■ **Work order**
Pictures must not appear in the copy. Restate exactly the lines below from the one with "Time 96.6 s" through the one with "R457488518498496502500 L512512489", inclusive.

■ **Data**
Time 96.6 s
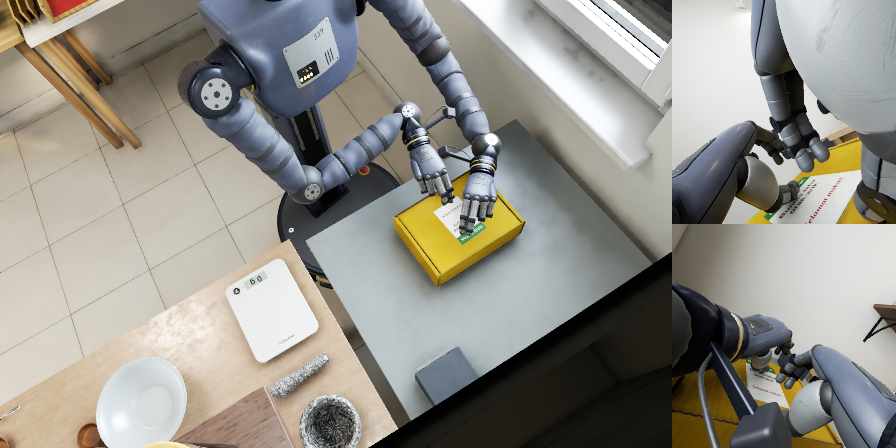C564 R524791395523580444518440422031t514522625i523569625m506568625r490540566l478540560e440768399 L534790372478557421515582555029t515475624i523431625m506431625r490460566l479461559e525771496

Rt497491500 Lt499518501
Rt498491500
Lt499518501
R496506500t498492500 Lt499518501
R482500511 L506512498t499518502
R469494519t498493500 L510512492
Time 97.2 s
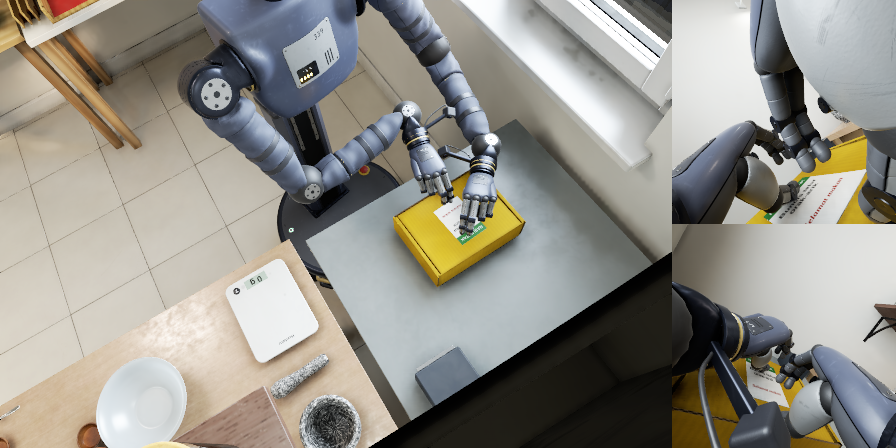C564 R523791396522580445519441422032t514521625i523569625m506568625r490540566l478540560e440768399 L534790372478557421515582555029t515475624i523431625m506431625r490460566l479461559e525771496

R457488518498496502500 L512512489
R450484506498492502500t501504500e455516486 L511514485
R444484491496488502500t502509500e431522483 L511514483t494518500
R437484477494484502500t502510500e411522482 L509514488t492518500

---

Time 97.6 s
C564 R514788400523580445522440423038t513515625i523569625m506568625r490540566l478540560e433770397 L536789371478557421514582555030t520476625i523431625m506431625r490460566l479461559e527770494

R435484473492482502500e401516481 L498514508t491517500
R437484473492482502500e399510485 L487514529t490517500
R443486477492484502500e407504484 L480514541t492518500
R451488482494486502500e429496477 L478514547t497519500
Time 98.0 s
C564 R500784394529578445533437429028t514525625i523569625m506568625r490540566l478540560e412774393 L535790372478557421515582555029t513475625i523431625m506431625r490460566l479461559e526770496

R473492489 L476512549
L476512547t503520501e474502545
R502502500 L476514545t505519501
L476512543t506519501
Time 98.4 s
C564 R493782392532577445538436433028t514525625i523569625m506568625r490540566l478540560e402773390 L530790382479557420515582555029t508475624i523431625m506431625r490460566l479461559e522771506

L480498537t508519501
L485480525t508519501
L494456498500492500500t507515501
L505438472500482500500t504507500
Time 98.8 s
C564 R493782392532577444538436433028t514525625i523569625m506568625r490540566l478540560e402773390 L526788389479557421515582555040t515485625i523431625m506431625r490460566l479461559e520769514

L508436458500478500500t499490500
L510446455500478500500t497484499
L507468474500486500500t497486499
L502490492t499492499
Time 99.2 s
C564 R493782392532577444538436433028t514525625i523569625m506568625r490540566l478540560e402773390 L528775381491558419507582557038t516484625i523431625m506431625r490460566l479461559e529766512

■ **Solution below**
Time 96.6 s
C564 R524791395523580444518440422031t514522625i523569625m506568625r490540566l478540560e440768399 L534790372478557421515582555029t515475624i523431625m506431625r490460566l479461559e525771496

Rt497491500 Lt499518501
Rt498491500
Lt499518501
R496506500t498492500 Lt499518501
R482500511 L506512498t499518502
R469494519t498493500 L510512492
Time 97.2 s
C564 R523791396522580445519441422032t514521625i523569625m506568625r490540566l478540560e440768399 L534790372478557421515582555029t515475624i523431625m506431625r490460566l479461559e525771496

R457488518498496502500 L512512489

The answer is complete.